Helping out links

slaniel | Uncategorized | Monday, May 5th, 2003

The biggest problem with the Net, it seems to me, is just sorting through the morass of links to find the really credible information. This is not a new observation; Google is an attempt to make the Net “speak for itself,” such that highly linked pages appear high on the list, but only if those highly linked pages are themselves linked from highly linked pages. And so on recursively. This is a way of expressing trust relationships: if I link to you, I trust what you say, in some general sense. Those with a lot of links are highly trusted (by definition). If you’re highly trusted, and you link to a page, your vote counts more than a less-trustworthy person’s vote. This makes sense, and maps to how ordinary human relationships work.

It seems that the linker could do more to help the search engines, though. For instance, what if I want to make clear that I trust someone’s statements about mathematics, but not his or her statements on anthropology? If I link to someone’s Website, and that person happens to talk about both subjects, all Google knows is that I generally trust what this person says. Something more specific would help.

So it would make sense to develop a series of XML tags that both categorize information into a taxonomy, and specify links with that taxonomy. So for instance, the syntax might look like

 <link url="http://www.philosophy.duq.edu/tophtml/faculty.html#rockmore"> <topic> <main> Philosophy </main> <subhead> Continental </subhead> </topic> </link> 

This syntax isn’t exactly what we want, because we’d want arbitrarily nestable tags (Philosophy -> Continental Philosophy -> Hegel -> Hegel Scholarship Since 1950 ->  . . . ), and the above syntax seems like it wouldn’t scale very well in that direction. But you get the idea.

A search engine like Google could then take my proposed subject labeling of a page (“this is a page about Hegel”) and decide whether I’m a trustworthy judge of that subject. The way it would decide my “subjectworthiness” is analogous to how it decides trustworthiness overall: by how many people link to my site on that same subject. Highly ranked philosophers’ “votes” would count more than low-ranked philosophers’, and so forth.

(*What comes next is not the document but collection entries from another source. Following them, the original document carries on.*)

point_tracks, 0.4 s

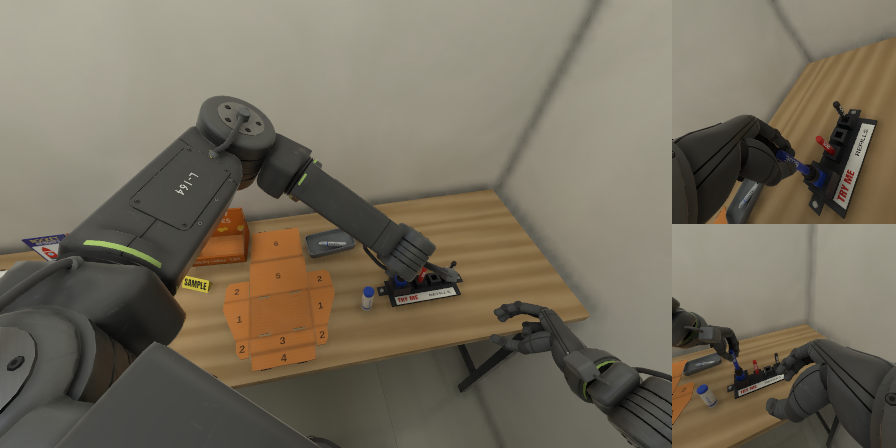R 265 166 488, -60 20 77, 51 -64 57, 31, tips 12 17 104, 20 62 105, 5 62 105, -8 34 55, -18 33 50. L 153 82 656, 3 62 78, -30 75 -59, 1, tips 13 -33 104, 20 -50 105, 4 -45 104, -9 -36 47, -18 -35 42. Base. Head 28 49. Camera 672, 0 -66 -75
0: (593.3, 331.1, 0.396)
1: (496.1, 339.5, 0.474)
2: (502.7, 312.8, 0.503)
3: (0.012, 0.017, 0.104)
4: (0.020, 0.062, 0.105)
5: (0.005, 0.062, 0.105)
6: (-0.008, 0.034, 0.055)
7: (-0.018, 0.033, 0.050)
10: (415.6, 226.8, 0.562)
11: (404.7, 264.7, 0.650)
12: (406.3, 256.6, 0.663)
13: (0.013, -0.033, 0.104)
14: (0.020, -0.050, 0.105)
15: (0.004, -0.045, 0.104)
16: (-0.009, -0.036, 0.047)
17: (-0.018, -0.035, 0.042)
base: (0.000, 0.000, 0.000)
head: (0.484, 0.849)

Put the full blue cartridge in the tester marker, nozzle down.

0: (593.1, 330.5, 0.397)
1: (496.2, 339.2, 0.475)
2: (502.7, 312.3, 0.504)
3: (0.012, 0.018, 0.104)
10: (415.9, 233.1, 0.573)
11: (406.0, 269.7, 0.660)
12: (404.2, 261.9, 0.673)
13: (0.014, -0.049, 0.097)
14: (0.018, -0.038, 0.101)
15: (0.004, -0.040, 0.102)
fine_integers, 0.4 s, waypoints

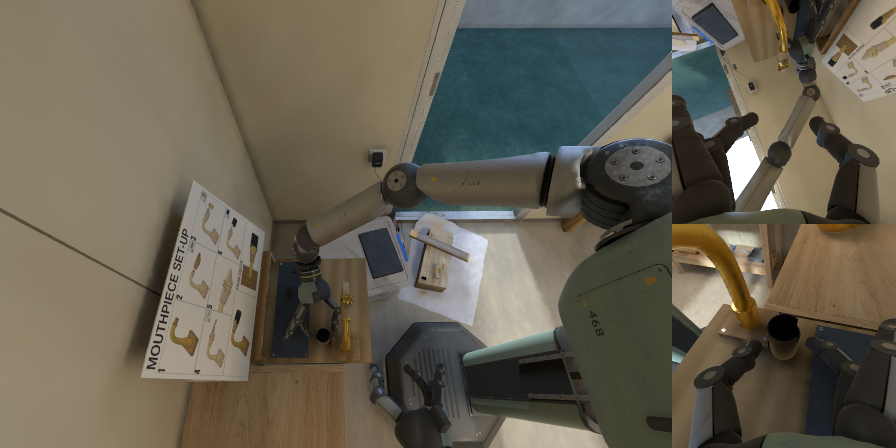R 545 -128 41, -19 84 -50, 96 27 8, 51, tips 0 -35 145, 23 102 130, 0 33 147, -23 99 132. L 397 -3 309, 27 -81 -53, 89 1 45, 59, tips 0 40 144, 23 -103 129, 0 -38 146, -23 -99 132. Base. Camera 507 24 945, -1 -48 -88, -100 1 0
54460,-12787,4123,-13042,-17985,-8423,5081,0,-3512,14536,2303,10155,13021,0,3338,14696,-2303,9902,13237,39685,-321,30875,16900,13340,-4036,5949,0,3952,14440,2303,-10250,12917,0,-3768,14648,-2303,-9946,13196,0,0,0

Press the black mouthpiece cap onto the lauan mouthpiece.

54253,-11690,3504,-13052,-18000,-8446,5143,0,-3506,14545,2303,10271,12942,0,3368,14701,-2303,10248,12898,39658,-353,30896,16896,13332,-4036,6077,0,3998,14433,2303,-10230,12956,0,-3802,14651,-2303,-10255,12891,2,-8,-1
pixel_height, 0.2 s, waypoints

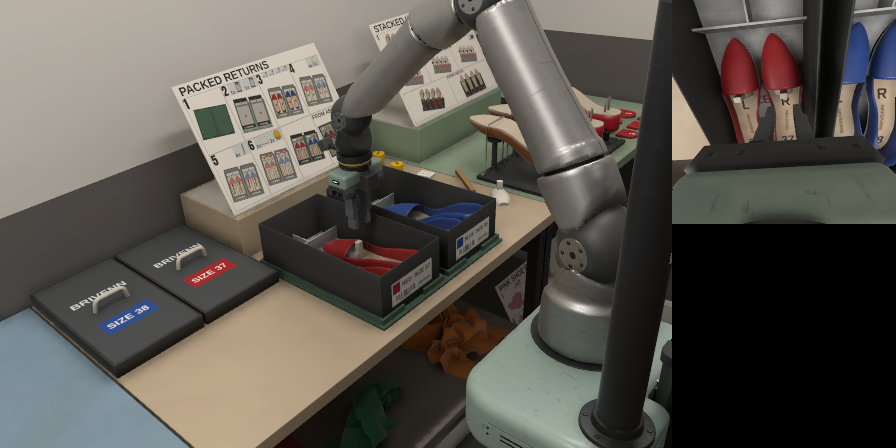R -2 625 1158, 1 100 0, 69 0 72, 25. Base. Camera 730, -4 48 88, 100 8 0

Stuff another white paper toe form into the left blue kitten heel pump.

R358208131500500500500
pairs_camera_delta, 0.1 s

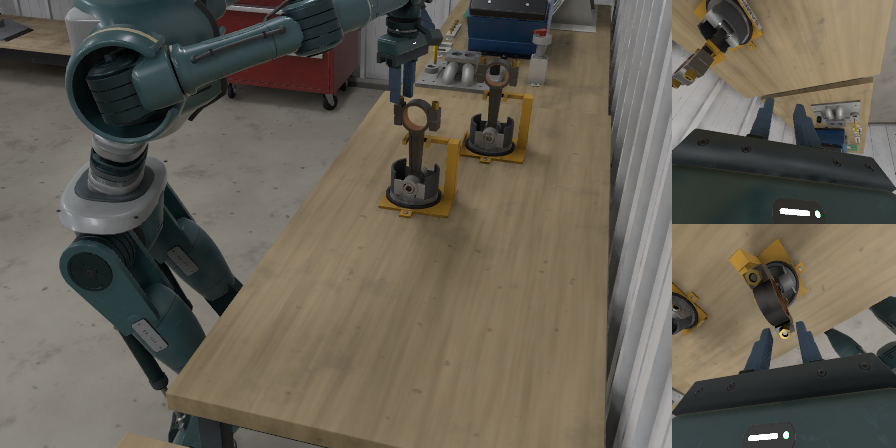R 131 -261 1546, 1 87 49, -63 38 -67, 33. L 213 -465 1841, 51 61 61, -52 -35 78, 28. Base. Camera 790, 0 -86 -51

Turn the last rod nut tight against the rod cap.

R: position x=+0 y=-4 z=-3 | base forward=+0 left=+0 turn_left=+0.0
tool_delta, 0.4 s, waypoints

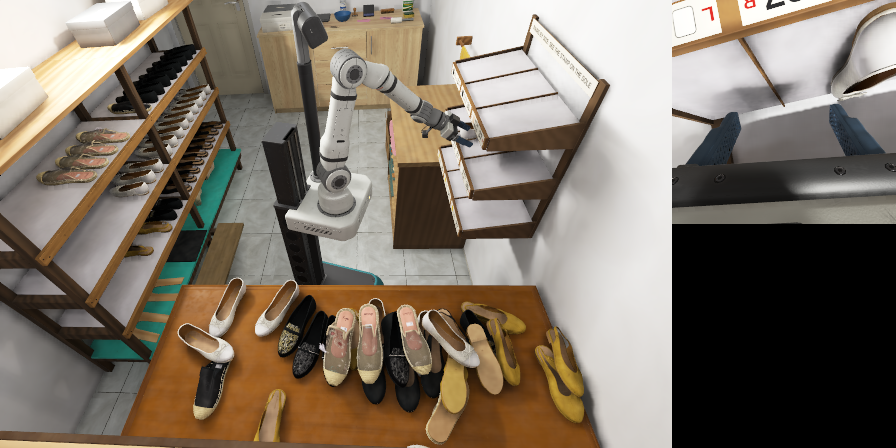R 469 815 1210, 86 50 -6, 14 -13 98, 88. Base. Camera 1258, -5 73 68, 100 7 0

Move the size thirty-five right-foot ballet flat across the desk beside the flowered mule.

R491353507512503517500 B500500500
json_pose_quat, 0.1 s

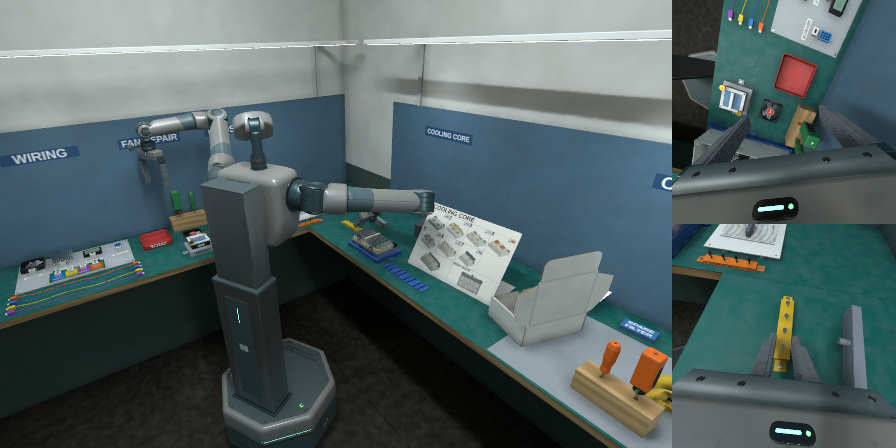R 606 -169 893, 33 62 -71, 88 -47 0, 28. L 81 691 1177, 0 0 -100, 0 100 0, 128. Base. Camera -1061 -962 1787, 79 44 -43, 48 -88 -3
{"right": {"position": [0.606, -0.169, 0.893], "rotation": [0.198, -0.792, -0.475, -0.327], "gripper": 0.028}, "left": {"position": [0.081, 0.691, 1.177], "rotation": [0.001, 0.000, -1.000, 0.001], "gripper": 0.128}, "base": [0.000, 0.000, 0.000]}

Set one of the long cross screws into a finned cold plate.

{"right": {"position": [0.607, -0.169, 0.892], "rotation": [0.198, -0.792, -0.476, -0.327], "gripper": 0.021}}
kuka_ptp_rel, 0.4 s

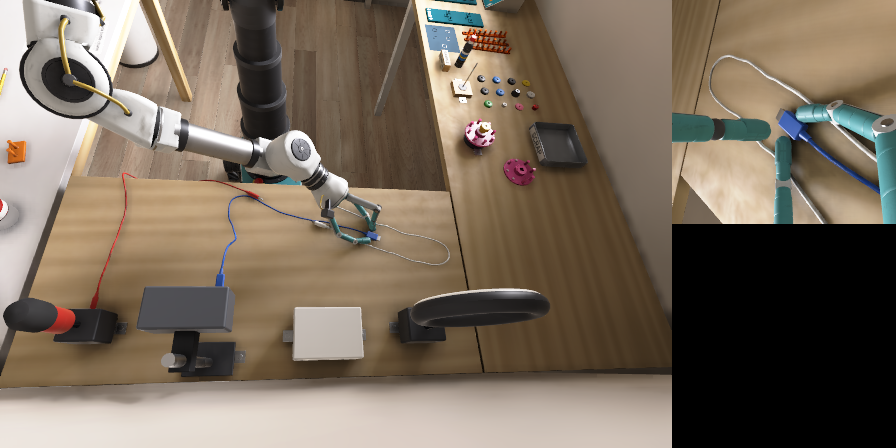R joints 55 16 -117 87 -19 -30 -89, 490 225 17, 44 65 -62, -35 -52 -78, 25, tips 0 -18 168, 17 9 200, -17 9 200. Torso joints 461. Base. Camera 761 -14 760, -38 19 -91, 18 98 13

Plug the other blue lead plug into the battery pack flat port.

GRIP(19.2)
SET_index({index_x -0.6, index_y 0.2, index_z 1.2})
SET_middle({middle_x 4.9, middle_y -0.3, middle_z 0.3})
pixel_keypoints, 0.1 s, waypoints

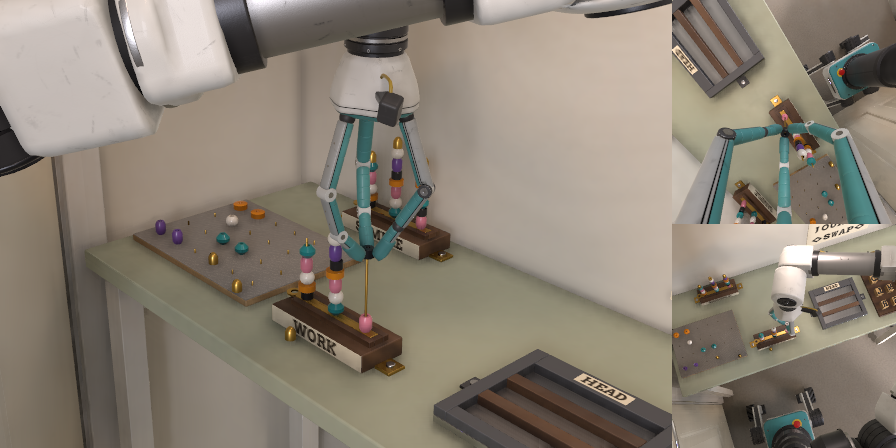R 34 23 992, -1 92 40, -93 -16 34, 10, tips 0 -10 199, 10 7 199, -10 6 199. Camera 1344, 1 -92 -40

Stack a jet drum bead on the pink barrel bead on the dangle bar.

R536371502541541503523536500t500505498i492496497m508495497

Possible extensions: if pages were aware of their linkers, this process would become much more interesting. If a number of pages link to me, say on the topics of “the Internet,” “Linux,” and “Hitchcock,” then my server can publish those as “taxonomies that I’m aware of.” When someone links to me, software on the linker’s machine could ask the linker, “This page has already been categorized as a Linux page, a Hitchcock page, and a page about the Internet. Do any of these subjects fit your new link? If not, would you like to add a new topic?” We wouldn’t want taxonomies to become self-reinforcing, so that users would lazily pick “Hitchcock” even if their link was actually about Howard Hawks. But you get the idea: users could very quickly categorize their own data, in effect creating a distributed Yahoo! that does the job much, much better than Yahoo! does.

One big moral of the above is simply this: the fundamental language of the Web is the hyperlink. Authors have had their own versions of the hyperlink since well before the Internet, be they academic footnotes or literary allusions. The Web just makes linking easier and richer than it has ever been before.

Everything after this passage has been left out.